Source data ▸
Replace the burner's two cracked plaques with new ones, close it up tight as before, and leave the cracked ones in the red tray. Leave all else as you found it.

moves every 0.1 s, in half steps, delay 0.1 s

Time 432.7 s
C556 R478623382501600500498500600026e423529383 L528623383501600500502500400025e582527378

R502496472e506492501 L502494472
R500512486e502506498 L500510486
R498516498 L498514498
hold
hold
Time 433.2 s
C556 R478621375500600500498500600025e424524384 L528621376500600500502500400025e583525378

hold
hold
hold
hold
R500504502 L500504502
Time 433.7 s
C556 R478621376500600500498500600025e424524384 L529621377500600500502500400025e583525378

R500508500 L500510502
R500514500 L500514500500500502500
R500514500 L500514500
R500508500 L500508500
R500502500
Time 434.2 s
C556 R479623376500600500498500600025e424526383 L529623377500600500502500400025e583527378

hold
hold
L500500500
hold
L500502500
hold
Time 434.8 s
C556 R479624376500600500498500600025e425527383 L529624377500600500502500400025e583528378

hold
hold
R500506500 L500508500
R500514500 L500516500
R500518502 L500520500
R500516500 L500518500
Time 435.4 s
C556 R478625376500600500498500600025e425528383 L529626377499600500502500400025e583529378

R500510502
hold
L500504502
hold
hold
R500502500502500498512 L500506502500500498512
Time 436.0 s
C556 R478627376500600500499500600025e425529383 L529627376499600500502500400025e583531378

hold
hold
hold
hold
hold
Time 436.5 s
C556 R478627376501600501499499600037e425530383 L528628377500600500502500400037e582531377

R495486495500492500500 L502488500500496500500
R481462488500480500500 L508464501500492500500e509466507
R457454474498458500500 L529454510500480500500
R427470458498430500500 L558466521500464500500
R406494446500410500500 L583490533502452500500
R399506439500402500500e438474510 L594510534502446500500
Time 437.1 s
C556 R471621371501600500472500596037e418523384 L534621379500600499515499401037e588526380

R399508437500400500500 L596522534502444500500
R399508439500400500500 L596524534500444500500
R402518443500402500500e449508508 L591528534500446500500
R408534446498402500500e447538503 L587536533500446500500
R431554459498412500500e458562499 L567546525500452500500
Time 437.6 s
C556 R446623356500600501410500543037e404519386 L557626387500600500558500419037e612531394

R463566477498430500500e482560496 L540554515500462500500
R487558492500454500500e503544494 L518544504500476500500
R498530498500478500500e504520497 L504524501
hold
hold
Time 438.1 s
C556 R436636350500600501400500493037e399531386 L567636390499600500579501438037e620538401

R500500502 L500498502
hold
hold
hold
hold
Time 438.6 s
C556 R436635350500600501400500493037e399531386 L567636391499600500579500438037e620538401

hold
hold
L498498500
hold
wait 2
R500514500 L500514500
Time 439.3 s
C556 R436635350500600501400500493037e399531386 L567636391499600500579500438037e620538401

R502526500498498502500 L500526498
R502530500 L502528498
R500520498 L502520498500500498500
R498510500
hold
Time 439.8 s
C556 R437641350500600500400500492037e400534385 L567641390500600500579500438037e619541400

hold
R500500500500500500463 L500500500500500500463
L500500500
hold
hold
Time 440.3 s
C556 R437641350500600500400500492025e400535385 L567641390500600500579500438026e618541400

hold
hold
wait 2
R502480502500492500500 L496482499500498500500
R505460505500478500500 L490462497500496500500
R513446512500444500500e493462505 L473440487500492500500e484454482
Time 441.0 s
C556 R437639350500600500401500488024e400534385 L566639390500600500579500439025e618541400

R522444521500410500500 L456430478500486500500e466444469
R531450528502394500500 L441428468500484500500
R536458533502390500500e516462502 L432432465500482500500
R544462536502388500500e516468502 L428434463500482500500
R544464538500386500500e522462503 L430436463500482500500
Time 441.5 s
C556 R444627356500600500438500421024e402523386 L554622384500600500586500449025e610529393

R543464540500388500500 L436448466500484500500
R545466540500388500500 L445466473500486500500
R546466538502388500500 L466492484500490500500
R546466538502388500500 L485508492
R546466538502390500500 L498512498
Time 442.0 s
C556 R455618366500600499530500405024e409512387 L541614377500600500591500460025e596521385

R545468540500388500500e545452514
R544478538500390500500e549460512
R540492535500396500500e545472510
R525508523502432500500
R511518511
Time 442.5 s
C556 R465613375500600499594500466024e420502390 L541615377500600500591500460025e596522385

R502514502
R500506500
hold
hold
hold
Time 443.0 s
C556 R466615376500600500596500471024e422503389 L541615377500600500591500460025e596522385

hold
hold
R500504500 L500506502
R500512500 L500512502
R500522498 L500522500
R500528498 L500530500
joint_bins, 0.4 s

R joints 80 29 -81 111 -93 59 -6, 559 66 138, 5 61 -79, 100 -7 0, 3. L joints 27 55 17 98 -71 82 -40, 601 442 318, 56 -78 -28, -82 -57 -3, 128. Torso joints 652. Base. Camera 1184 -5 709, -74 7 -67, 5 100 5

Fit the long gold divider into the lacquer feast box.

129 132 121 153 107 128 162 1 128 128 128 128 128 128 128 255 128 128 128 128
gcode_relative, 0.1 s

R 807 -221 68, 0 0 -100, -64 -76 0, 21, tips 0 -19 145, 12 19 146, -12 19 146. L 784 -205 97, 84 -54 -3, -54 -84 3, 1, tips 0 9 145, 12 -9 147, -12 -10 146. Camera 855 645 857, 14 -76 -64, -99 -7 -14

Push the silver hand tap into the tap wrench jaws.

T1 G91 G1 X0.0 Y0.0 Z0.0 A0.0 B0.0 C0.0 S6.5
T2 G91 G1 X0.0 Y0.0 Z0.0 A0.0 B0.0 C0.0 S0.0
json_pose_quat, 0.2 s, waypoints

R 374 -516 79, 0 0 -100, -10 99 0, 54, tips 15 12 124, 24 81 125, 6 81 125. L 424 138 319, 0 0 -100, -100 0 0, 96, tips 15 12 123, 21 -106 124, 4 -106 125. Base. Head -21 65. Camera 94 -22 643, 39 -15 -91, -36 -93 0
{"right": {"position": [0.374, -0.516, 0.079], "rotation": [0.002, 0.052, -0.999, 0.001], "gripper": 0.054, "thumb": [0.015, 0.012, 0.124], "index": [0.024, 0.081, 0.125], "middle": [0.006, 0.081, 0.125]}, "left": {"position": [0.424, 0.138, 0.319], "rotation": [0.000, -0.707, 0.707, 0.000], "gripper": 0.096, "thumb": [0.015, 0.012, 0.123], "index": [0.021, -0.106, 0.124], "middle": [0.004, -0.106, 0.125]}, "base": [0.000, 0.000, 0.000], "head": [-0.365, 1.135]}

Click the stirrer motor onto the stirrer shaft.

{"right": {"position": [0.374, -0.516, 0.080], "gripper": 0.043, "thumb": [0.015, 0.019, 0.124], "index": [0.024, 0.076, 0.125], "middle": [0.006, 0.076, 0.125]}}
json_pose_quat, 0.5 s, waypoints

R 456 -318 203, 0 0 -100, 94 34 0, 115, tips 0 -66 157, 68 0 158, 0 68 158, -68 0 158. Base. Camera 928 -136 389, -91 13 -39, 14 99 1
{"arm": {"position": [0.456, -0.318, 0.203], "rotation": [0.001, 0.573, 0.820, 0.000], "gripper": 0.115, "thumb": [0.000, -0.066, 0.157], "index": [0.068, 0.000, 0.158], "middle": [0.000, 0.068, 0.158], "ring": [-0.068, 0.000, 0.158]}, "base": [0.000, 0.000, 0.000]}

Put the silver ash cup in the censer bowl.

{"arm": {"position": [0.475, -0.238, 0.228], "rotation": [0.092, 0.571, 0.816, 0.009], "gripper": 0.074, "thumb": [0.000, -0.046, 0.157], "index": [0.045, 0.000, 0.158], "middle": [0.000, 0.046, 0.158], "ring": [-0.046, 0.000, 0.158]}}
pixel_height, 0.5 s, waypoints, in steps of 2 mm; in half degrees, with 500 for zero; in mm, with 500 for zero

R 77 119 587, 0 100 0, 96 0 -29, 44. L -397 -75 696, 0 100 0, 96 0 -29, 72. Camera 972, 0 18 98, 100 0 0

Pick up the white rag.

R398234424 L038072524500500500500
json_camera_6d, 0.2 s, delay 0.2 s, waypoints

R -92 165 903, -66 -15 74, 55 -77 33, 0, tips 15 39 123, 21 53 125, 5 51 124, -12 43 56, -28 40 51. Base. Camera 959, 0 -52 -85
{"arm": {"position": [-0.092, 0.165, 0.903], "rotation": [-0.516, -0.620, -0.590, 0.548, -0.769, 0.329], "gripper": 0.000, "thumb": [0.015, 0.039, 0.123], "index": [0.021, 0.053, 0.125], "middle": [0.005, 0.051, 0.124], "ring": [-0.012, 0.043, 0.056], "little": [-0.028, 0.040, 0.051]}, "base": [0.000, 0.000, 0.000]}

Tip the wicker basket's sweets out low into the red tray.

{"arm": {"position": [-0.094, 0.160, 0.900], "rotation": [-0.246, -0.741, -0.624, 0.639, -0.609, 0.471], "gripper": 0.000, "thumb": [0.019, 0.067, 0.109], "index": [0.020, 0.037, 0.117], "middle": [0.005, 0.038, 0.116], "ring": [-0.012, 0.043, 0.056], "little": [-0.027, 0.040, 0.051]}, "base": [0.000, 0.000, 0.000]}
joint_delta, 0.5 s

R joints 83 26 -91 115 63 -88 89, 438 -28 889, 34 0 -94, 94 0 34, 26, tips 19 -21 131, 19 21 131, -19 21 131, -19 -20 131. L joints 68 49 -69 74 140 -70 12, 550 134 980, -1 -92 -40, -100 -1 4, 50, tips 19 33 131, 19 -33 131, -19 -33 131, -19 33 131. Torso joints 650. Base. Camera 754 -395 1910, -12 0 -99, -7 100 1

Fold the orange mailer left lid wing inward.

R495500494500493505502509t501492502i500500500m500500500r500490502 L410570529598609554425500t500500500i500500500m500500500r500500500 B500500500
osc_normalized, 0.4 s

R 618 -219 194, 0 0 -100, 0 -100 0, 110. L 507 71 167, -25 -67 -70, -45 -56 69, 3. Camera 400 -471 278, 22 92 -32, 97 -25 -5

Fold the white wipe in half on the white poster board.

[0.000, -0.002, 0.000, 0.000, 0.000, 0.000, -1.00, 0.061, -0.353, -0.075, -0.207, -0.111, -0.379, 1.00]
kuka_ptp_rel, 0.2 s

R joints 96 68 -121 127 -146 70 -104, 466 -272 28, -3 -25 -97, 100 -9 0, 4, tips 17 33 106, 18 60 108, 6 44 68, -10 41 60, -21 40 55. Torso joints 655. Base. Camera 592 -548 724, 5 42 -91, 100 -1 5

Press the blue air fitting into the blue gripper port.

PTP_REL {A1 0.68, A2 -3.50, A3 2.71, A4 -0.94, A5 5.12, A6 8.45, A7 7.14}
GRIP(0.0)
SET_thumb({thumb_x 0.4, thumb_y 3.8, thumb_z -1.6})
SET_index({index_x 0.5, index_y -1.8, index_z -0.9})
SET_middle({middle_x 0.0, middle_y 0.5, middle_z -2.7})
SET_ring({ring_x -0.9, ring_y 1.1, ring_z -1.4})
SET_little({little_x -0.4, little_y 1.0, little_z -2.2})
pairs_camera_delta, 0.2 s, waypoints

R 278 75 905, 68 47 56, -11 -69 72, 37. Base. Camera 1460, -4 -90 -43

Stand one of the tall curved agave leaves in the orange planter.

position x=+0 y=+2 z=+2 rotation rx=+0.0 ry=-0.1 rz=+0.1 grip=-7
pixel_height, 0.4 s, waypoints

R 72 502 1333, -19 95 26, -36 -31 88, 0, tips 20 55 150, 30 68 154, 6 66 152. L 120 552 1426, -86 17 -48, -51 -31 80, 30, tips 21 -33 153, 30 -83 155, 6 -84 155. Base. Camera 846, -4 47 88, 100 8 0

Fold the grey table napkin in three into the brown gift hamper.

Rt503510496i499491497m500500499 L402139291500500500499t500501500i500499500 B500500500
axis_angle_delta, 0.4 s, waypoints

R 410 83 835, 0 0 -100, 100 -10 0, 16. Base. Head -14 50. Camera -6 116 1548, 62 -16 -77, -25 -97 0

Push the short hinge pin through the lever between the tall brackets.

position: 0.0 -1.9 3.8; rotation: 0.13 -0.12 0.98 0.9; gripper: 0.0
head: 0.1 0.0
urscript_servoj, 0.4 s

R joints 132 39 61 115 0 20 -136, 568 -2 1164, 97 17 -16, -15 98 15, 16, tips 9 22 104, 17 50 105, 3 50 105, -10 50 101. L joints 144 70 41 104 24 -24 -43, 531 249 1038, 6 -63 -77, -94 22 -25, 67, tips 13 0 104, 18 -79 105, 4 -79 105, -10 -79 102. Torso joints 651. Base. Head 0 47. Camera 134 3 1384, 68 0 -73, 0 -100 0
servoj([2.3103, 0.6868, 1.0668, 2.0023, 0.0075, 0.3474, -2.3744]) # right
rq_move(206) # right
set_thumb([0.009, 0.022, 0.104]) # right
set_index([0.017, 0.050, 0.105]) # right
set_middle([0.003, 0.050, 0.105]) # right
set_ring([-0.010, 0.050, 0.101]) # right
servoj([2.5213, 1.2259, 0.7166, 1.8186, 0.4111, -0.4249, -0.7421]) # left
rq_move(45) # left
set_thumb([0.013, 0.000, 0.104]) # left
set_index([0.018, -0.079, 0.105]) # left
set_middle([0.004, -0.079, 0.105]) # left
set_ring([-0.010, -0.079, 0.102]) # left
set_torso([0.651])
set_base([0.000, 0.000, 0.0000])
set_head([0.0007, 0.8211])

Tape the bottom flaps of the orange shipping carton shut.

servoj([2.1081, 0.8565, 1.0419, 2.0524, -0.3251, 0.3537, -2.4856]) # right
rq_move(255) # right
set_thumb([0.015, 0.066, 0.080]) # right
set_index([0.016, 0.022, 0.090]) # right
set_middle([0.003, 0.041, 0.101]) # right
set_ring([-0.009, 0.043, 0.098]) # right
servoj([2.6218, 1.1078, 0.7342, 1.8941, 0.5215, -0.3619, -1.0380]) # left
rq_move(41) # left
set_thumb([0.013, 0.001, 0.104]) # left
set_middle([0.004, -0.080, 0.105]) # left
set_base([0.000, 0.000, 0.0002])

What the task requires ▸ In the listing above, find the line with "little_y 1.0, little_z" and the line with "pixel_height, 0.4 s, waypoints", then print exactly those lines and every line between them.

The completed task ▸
SET_little({little_x -0.4, little_y 1.0, little_z -2.2})
pairs_camera_delta, 0.2 s, waypoints

R 278 75 905, 68 47 56, -11 -69 72, 37. Base. Camera 1460, -4 -90 -43

Stand one of the tall curved agave leaves in the orange planter.

position x=+0 y=+2 z=+2 rotation rx=+0.0 ry=-0.1 rz=+0.1 grip=-7
pixel_height, 0.4 s, waypoints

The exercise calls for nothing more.